Sermons

Summary: Three actions we can take when we’re tempted to think God has given up on us.

How many of you have seen the bumper sticker that says, "Be patient with me. God isn’t finished with me yet"? I’ve decided to create a new bumper sticker that responds to that one. My new bumper sticker will say, "I’m trying to be patient with you, but God is taking an awfully long time with you."

The reality is that we’re all in process when it comes to our spiritual lives. Our church mission statement says that our church exists to help unchurched people discover a relationship with Jesus Christ and to help Christians grow into fully devoted followers of Jesus Christ. Both of these tasks are process oriented. Some of you are here today, and you’re in the process of discovering a relationship with Jesus. You’re here to investigate the Christian faith, to learn about what the Bible really teaches, to watch the Christian faith embodied as we gather together for worship and service. This is a process, and we’re glad you’ve chosen to let us be part of that process in your life.

Others of us have discovered that relationship, and we’re in the process of growing into full devotion to Jesus. None of us will attain it in this life, but we’re moving toward the goal of full devotion to Jesus. Some of you are moving toward the goal quickly. This is often true during our first years of following Jesus, as we see lots of things changing in our lives. As we learn more about Jesus, we find our thinking transformed, our positions on political issues changing, our habits and attitudes being conformed to be more like Jesus. During those first years, it seems like everything’s changing quickly. Some of you are moving toward the goal more slowly. Just as our physical development slows the older we get, our spiritual progress can slow down after we’ve been Christians for a while. It’s harder to identify habits and attitudes that are changing, more difficult to track our progress. Yet even when we’re moving slowly, we’re still moving toward the goal of full devotion to Jesus Christ.
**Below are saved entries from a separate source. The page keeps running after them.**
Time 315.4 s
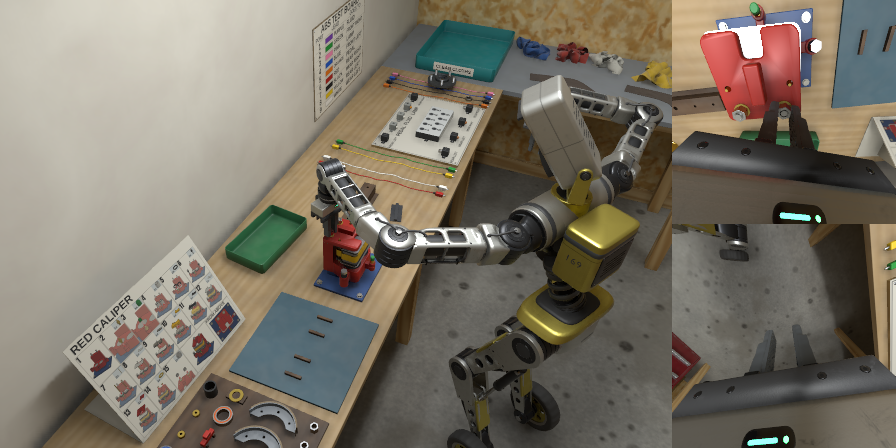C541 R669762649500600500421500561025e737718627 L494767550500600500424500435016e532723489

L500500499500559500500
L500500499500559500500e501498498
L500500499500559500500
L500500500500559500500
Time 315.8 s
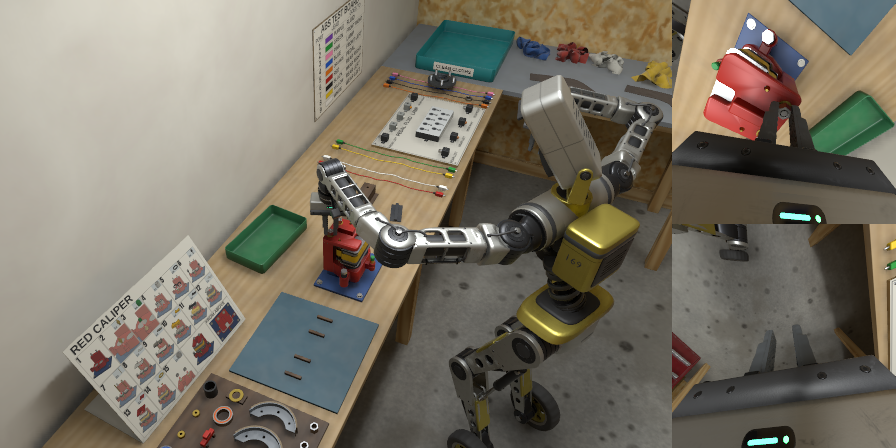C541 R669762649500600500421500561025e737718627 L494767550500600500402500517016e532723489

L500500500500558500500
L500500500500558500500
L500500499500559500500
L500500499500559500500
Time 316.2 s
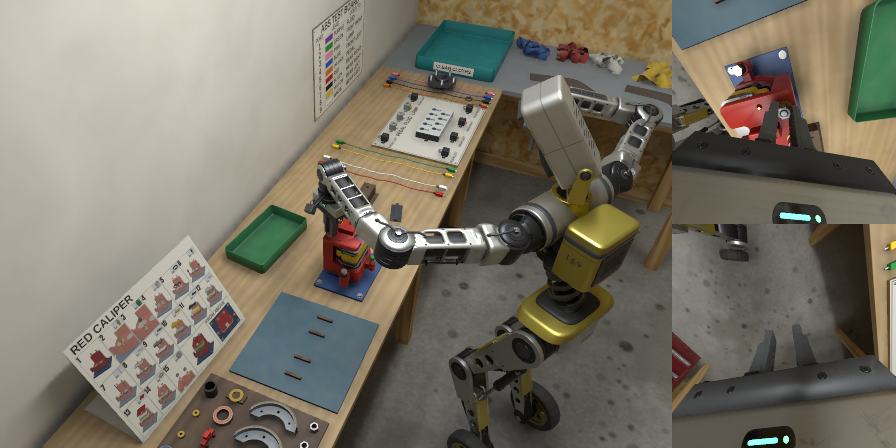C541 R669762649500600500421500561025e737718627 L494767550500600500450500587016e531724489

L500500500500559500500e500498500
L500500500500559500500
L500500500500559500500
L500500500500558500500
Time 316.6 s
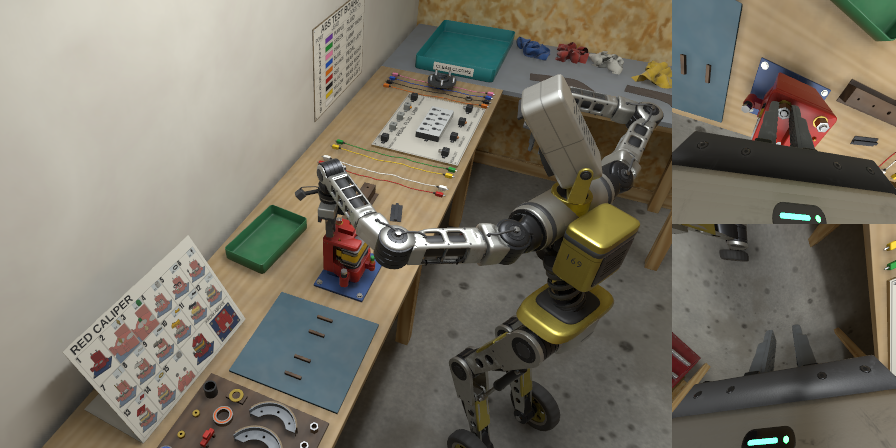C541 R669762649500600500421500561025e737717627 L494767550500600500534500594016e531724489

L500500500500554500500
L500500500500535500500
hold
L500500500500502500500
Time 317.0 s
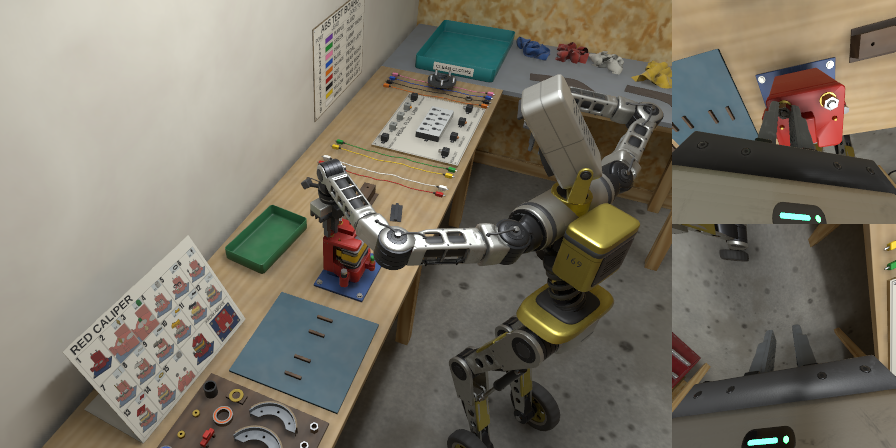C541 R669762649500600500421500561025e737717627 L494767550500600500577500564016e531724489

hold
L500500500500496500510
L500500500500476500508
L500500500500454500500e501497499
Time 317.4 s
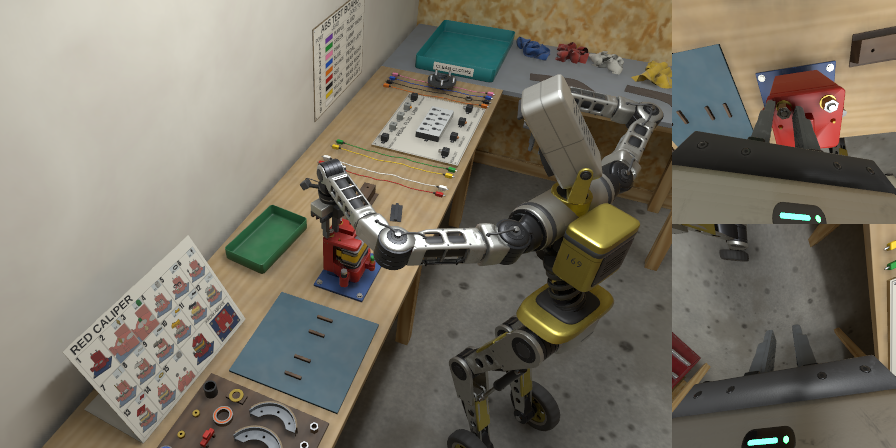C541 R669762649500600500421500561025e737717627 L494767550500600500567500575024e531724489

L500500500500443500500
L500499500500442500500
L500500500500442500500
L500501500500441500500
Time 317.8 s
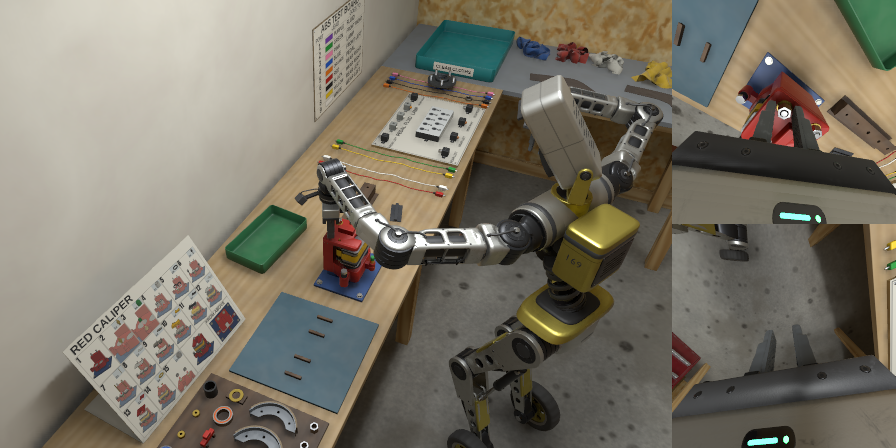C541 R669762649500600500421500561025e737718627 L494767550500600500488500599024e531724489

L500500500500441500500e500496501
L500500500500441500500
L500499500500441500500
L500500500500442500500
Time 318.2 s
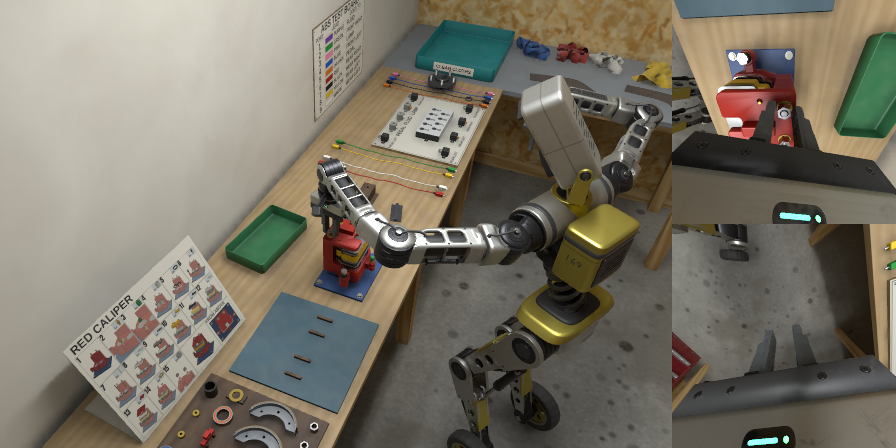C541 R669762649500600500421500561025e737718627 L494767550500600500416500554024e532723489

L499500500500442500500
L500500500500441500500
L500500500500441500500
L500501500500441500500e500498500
However, sometimes it seems like we stop moving forward in the spiritual life at all. We seem to stall in the spiritual life, and when that happens we feel stuck.We’re no longer feeling closer to God, no longer seeing God transform our habits and attitudes, no longer hopeful and optimistic that things will change. When that happens, we’re tempted to think that God has given up on us.

This exact thing happened to me about 13 years ago. At the time I was in my first year of seminary carrying about 16 units, working the graveyard shift at a hospital about 30 hours a week, and volunteering in ministry at our church plant in Ontario about 20 hours a week. Although my life was full of work, school, and ministry, I was neglecting my marriage. The more I neglected my marriage and focused on work, school, and ministry, the less close I felt toward my wife Chris. Gradually I started developing feelings toward another woman, a co-worker at the hospital. Although I never acted on the feelings, I nurtured those feelings in my heart for several months. My wife knew something wasn’t right, until finally I told her how I felt. When the dust finally settled, I wasn’t sure if my marriage was going to make it, I felt terribly guilty before God, I was no longer qualified to serve in the ministry I had been serving in, and I was questioning my calling to become a pastor. I had to confess to my wife, step down from ministry and confess to the pastor I was working with. I vividly remember one day sitting in my living room, staring at my apartment room wall, trying to figure out what else I could do with my life. I was convinced that God had given up on me because of what I’d done.

If you’ve never wondered if God had given up on you, you will. When that happens, how can we be sure that God is not finished with us yet? Besides a bumper sticker slogan, what can we do to gain assurance of God’s continued care and guidance in our lives? That’s what I want to talk about today.

We’ve been in a series through the New Testament book of Romans called "Good News for Our Times." I’ve titled chapters 9 to 11 of Romans "The Good News About God’s Faithfulness," and in these chapters the apostle Paul has been wrestling with why the majority of Jewish people rejected Jesus as their Messiah. You see, Israel’s rejection of Jesus provides a test case for how God responds when God’s people blow it. In chapter 8 of Romans, Paul told us that God is able to work all things together for our good (8:28). Chapters 9 to 11 apply this principle to Israel’s failure to believe in Jesus as their Messiah; what good can God bring out of that? Israel’s rejection of Jesus would appear to mean that either God has given up on Israel or that God’s promises to Israel have failed. But Paul rejects both conclusions, and he claims that God is somehow using Israel’s failure for good. As Paul grapples with Israel’s unbelief, we’re going to find three actions we can take when we’re tempted to think God has given up on us. Paul applies these three actions to Israel, but they also apply to us.